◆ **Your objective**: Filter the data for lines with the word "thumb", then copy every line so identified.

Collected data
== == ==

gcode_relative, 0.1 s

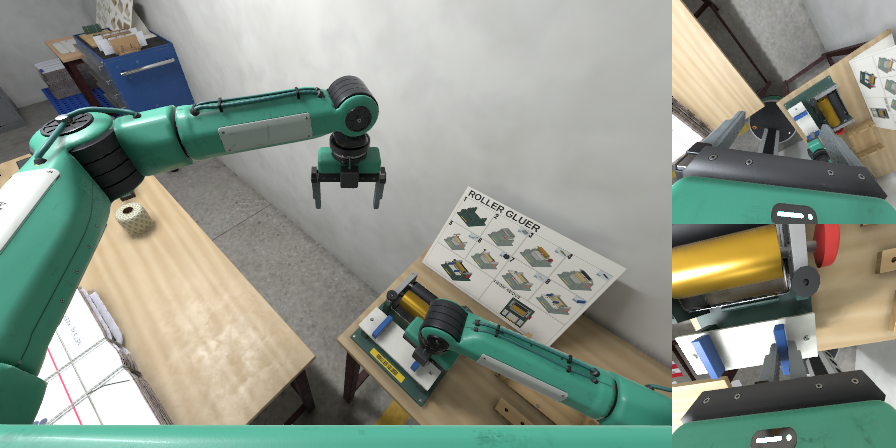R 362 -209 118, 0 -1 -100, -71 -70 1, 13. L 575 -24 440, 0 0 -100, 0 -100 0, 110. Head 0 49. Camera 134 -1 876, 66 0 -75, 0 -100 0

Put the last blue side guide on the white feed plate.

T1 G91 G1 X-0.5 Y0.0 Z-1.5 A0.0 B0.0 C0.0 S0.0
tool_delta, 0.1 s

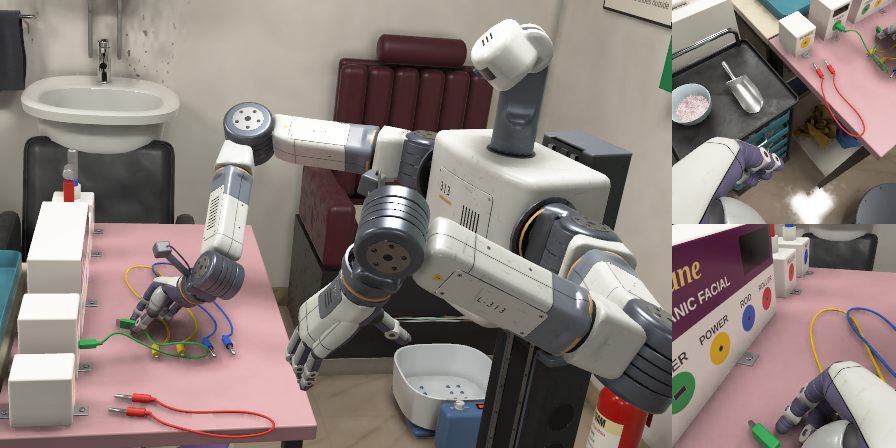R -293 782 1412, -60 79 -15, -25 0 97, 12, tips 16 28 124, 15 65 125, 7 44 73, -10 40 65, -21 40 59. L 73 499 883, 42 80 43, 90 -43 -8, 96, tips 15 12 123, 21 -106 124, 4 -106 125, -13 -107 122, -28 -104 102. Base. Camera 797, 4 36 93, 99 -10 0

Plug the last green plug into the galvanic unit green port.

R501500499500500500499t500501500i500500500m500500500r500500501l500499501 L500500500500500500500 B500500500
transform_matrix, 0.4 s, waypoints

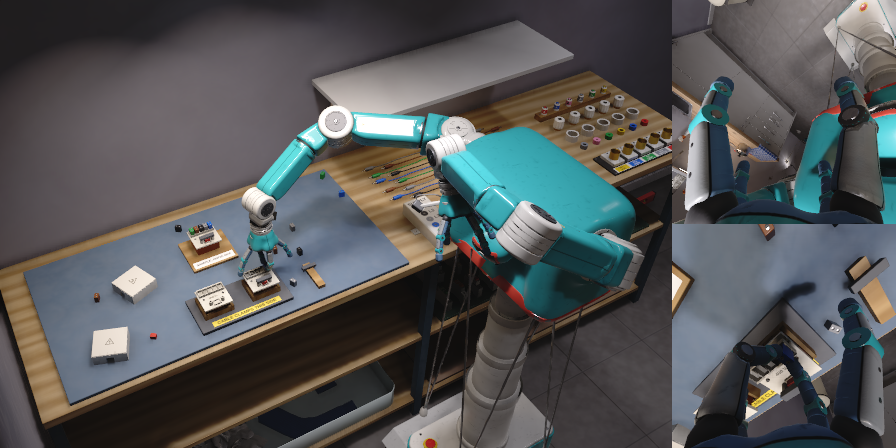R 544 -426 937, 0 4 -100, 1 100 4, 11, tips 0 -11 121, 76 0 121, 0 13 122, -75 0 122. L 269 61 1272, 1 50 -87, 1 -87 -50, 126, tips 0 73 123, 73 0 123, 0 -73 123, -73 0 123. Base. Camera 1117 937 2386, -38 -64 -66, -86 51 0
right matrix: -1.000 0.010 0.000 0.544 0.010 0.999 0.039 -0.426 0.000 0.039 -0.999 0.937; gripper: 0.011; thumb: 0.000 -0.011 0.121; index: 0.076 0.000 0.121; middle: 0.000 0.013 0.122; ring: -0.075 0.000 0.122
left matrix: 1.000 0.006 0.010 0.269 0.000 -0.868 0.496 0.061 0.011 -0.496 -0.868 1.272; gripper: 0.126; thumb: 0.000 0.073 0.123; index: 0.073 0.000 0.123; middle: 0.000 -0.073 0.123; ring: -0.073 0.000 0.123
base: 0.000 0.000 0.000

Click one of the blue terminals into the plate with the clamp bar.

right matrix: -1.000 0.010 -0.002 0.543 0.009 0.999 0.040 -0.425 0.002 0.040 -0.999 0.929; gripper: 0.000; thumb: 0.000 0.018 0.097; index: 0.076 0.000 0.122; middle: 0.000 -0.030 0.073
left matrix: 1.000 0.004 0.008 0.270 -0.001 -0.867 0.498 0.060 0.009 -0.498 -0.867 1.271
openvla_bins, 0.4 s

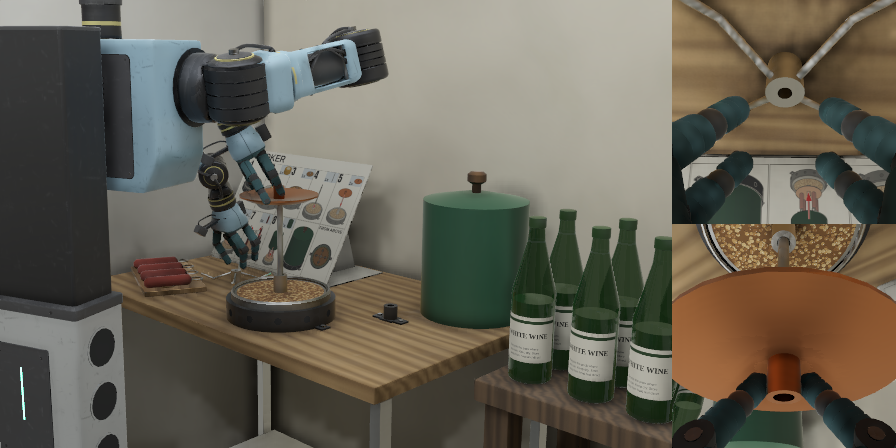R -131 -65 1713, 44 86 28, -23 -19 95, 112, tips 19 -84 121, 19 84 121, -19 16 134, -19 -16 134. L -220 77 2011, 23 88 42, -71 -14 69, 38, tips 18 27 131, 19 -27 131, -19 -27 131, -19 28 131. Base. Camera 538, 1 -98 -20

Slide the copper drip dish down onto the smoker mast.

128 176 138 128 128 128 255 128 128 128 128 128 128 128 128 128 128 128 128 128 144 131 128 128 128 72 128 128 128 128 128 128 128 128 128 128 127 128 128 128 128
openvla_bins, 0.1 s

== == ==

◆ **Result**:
right matrix: -1.000 0.010 0.000 0.544 0.010 0.999 0.039 -0.426 0.000 0.039 -0.999 0.937; gripper: 0.011; thumb: 0.000 -0.011 0.121; index: 0.076 0.000 0.121; middle: 0.000 0.013 0.122; ring: -0.075 0.000 0.122
left matrix: 1.000 0.006 0.010 0.269 0.000 -0.868 0.496 0.061 0.011 -0.496 -0.868 1.272; gripper: 0.126; thumb: 0.000 0.073 0.123; index: 0.073 0.000 0.123; middle: 0.000 -0.073 0.123; ring: -0.073 0.000 0.123
right matrix: -1.000 0.010 -0.002 0.543 0.009 0.999 0.040 -0.425 0.002 0.040 -0.999 0.929; gripper: 0.000; thumb: 0.000 0.018 0.097; index: 0.076 0.000 0.122; middle: 0.000 -0.030 0.073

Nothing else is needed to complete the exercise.